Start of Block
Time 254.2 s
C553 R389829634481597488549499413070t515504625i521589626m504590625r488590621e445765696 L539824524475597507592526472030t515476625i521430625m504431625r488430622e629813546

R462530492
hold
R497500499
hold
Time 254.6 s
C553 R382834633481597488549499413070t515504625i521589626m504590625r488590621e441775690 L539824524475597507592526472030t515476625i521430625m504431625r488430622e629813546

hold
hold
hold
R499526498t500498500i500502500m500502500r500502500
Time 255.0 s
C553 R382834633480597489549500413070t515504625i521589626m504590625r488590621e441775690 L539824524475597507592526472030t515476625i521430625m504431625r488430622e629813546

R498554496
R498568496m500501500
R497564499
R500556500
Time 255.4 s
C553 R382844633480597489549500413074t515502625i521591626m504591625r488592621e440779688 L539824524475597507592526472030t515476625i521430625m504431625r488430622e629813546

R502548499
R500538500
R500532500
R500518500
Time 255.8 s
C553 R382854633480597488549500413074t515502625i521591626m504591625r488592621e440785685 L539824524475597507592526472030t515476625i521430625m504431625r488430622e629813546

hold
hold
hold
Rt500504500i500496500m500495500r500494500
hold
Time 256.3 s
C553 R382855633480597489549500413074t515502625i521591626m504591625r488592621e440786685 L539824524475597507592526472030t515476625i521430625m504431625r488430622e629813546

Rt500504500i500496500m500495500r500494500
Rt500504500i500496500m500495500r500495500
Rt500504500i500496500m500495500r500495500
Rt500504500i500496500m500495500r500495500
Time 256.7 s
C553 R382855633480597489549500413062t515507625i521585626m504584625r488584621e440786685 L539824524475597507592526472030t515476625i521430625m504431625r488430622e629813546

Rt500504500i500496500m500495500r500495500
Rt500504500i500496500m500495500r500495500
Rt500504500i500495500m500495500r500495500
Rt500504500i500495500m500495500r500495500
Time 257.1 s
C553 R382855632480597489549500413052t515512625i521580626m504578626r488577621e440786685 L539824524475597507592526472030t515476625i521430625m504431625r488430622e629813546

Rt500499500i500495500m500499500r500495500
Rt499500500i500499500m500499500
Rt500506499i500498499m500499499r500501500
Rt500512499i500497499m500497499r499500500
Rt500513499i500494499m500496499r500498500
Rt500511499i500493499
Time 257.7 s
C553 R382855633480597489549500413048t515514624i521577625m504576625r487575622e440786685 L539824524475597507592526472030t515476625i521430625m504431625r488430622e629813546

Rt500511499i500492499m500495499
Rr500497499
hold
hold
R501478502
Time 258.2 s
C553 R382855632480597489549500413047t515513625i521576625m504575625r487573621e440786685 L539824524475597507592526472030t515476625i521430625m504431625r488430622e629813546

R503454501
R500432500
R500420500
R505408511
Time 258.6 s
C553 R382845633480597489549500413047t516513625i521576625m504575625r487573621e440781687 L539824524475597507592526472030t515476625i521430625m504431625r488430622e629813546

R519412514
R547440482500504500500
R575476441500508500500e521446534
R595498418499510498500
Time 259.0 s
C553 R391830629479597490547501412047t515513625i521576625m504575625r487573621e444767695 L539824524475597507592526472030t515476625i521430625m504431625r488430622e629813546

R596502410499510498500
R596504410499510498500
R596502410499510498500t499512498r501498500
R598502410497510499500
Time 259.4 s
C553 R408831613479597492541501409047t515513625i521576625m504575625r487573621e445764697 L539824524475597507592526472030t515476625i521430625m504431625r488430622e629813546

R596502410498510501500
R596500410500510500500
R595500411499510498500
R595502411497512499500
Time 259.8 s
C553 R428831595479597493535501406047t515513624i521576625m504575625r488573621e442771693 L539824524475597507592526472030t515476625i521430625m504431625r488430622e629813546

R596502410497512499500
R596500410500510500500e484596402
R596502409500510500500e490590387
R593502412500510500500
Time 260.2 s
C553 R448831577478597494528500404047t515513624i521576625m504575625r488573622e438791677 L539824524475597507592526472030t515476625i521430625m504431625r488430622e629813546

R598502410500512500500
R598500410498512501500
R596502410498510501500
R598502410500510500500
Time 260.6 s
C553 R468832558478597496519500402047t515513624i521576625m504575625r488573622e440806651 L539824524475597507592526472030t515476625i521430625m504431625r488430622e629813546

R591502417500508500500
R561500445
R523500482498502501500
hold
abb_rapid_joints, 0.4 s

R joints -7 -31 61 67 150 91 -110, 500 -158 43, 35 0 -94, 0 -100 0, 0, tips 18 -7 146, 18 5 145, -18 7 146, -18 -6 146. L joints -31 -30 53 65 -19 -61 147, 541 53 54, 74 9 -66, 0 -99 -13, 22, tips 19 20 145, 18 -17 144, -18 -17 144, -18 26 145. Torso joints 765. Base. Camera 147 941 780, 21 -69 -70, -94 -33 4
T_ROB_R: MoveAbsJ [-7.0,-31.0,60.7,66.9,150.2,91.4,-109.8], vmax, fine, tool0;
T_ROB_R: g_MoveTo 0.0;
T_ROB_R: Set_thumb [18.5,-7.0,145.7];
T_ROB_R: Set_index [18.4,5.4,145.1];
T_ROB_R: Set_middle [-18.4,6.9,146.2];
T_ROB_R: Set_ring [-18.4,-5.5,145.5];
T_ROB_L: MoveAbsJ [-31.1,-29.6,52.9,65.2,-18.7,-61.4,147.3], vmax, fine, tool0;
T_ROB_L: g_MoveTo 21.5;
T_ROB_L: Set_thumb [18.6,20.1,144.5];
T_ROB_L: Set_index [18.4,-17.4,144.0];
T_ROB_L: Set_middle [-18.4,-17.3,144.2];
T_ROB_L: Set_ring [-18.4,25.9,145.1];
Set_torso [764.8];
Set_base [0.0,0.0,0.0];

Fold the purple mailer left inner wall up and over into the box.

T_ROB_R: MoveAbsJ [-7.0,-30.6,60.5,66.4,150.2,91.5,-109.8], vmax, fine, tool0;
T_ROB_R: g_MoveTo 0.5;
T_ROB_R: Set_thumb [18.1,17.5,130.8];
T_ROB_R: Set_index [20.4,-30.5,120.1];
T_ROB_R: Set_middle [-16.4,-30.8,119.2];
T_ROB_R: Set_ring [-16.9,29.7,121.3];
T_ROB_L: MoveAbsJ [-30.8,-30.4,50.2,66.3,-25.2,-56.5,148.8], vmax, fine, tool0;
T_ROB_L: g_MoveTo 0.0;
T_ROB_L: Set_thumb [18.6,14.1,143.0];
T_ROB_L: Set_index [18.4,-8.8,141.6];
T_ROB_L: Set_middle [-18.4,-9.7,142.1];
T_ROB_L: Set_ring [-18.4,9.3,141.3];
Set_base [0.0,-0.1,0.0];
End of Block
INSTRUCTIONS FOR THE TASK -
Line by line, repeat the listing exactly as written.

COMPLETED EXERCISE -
Time 254.2 s
C553 R389829634481597488549499413070t515504625i521589626m504590625r488590621e445765696 L539824524475597507592526472030t515476625i521430625m504431625r488430622e629813546

R462530492
hold
R497500499
hold
Time 254.6 s
C553 R382834633481597488549499413070t515504625i521589626m504590625r488590621e441775690 L539824524475597507592526472030t515476625i521430625m504431625r488430622e629813546

hold
hold
hold
R499526498t500498500i500502500m500502500r500502500
Time 255.0 s
C553 R382834633480597489549500413070t515504625i521589626m504590625r488590621e441775690 L539824524475597507592526472030t515476625i521430625m504431625r488430622e629813546

R498554496
R498568496m500501500
R497564499
R500556500
Time 255.4 s
C553 R382844633480597489549500413074t515502625i521591626m504591625r488592621e440779688 L539824524475597507592526472030t515476625i521430625m504431625r488430622e629813546

R502548499
R500538500
R500532500
R500518500
Time 255.8 s
C553 R382854633480597488549500413074t515502625i521591626m504591625r488592621e440785685 L539824524475597507592526472030t515476625i521430625m504431625r488430622e629813546

hold
hold
hold
Rt500504500i500496500m500495500r500494500
hold
Time 256.3 s
C553 R382855633480597489549500413074t515502625i521591626m504591625r488592621e440786685 L539824524475597507592526472030t515476625i521430625m504431625r488430622e629813546

Rt500504500i500496500m500495500r500494500
Rt500504500i500496500m500495500r500495500
Rt500504500i500496500m500495500r500495500
Rt500504500i500496500m500495500r500495500
Time 256.7 s
C553 R382855633480597489549500413062t515507625i521585626m504584625r488584621e440786685 L539824524475597507592526472030t515476625i521430625m504431625r488430622e629813546

Rt500504500i500496500m500495500r500495500
Rt500504500i500496500m500495500r500495500
Rt500504500i500495500m500495500r500495500
Rt500504500i500495500m500495500r500495500
Time 257.1 s
C553 R382855632480597489549500413052t515512625i521580626m504578626r488577621e440786685 L539824524475597507592526472030t515476625i521430625m504431625r488430622e629813546

Rt500499500i500495500m500499500r500495500
Rt499500500i500499500m500499500
Rt500506499i500498499m500499499r500501500
Rt500512499i500497499m500497499r499500500
Rt500513499i500494499m500496499r500498500
Rt500511499i500493499
Time 257.7 s
C553 R382855633480597489549500413048t515514624i521577625m504576625r487575622e440786685 L539824524475597507592526472030t515476625i521430625m504431625r488430622e629813546

Rt500511499i500492499m500495499
Rr500497499
hold
hold
R501478502
Time 258.2 s
C553 R382855632480597489549500413047t515513625i521576625m504575625r487573621e440786685 L539824524475597507592526472030t515476625i521430625m504431625r488430622e629813546

R503454501
R500432500
R500420500
R505408511
Time 258.6 s
C553 R382845633480597489549500413047t516513625i521576625m504575625r487573621e440781687 L539824524475597507592526472030t515476625i521430625m504431625r488430622e629813546

R519412514
R547440482500504500500
R575476441500508500500e521446534
R595498418499510498500
Time 259.0 s
C553 R391830629479597490547501412047t515513625i521576625m504575625r487573621e444767695 L539824524475597507592526472030t515476625i521430625m504431625r488430622e629813546

R596502410499510498500
R596504410499510498500
R596502410499510498500t499512498r501498500
R598502410497510499500
Time 259.4 s
C553 R408831613479597492541501409047t515513625i521576625m504575625r487573621e445764697 L539824524475597507592526472030t515476625i521430625m504431625r488430622e629813546

R596502410498510501500
R596500410500510500500
R595500411499510498500
R595502411497512499500
Time 259.8 s
C553 R428831595479597493535501406047t515513624i521576625m504575625r488573621e442771693 L539824524475597507592526472030t515476625i521430625m504431625r488430622e629813546

R596502410497512499500
R596500410500510500500e484596402
R596502409500510500500e490590387
R593502412500510500500
Time 260.2 s
C553 R448831577478597494528500404047t515513624i521576625m504575625r488573622e438791677 L539824524475597507592526472030t515476625i521430625m504431625r488430622e629813546

R598502410500512500500
R598500410498512501500
R596502410498510501500
R598502410500510500500
Time 260.6 s
C553 R468832558478597496519500402047t515513624i521576625m504575625r488573622e440806651 L539824524475597507592526472030t515476625i521430625m504431625r488430622e629813546

R591502417500508500500
R561500445
R523500482498502501500
hold
abb_rapid_joints, 0.4 s

R joints -7 -31 61 67 150 91 -110, 500 -158 43, 35 0 -94, 0 -100 0, 0, tips 18 -7 146, 18 5 145, -18 7 146, -18 -6 146. L joints -31 -30 53 65 -19 -61 147, 541 53 54, 74 9 -66, 0 -99 -13, 22, tips 19 20 145, 18 -17 144, -18 -17 144, -18 26 145. Torso joints 765. Base. Camera 147 941 780, 21 -69 -70, -94 -33 4
T_ROB_R: MoveAbsJ [-7.0,-31.0,60.7,66.9,150.2,91.4,-109.8], vmax, fine, tool0;
T_ROB_R: g_MoveTo 0.0;
T_ROB_R: Set_thumb [18.5,-7.0,145.7];
T_ROB_R: Set_index [18.4,5.4,145.1];
T_ROB_R: Set_middle [-18.4,6.9,146.2];
T_ROB_R: Set_ring [-18.4,-5.5,145.5];
T_ROB_L: MoveAbsJ [-31.1,-29.6,52.9,65.2,-18.7,-61.4,147.3], vmax, fine, tool0;
T_ROB_L: g_MoveTo 21.5;
T_ROB_L: Set_thumb [18.6,20.1,144.5];
T_ROB_L: Set_index [18.4,-17.4,144.0];
T_ROB_L: Set_middle [-18.4,-17.3,144.2];
T_ROB_L: Set_ring [-18.4,25.9,145.1];
Set_torso [764.8];
Set_base [0.0,0.0,0.0];

Fold the purple mailer left inner wall up and over into the box.

T_ROB_R: MoveAbsJ [-7.0,-30.6,60.5,66.4,150.2,91.5,-109.8], vmax, fine, tool0;
T_ROB_R: g_MoveTo 0.5;
T_ROB_R: Set_thumb [18.1,17.5,130.8];
T_ROB_R: Set_index [20.4,-30.5,120.1];
T_ROB_R: Set_middle [-16.4,-30.8,119.2];
T_ROB_R: Set_ring [-16.9,29.7,121.3];
T_ROB_L: MoveAbsJ [-30.8,-30.4,50.2,66.3,-25.2,-56.5,148.8], vmax, fine, tool0;
T_ROB_L: g_MoveTo 0.0;
T_ROB_L: Set_thumb [18.6,14.1,143.0];
T_ROB_L: Set_index [18.4,-8.8,141.6];
T_ROB_L: Set_middle [-18.4,-9.7,142.1];
T_ROB_L: Set_ring [-18.4,9.3,141.3];
Set_base [0.0,-0.1,0.0];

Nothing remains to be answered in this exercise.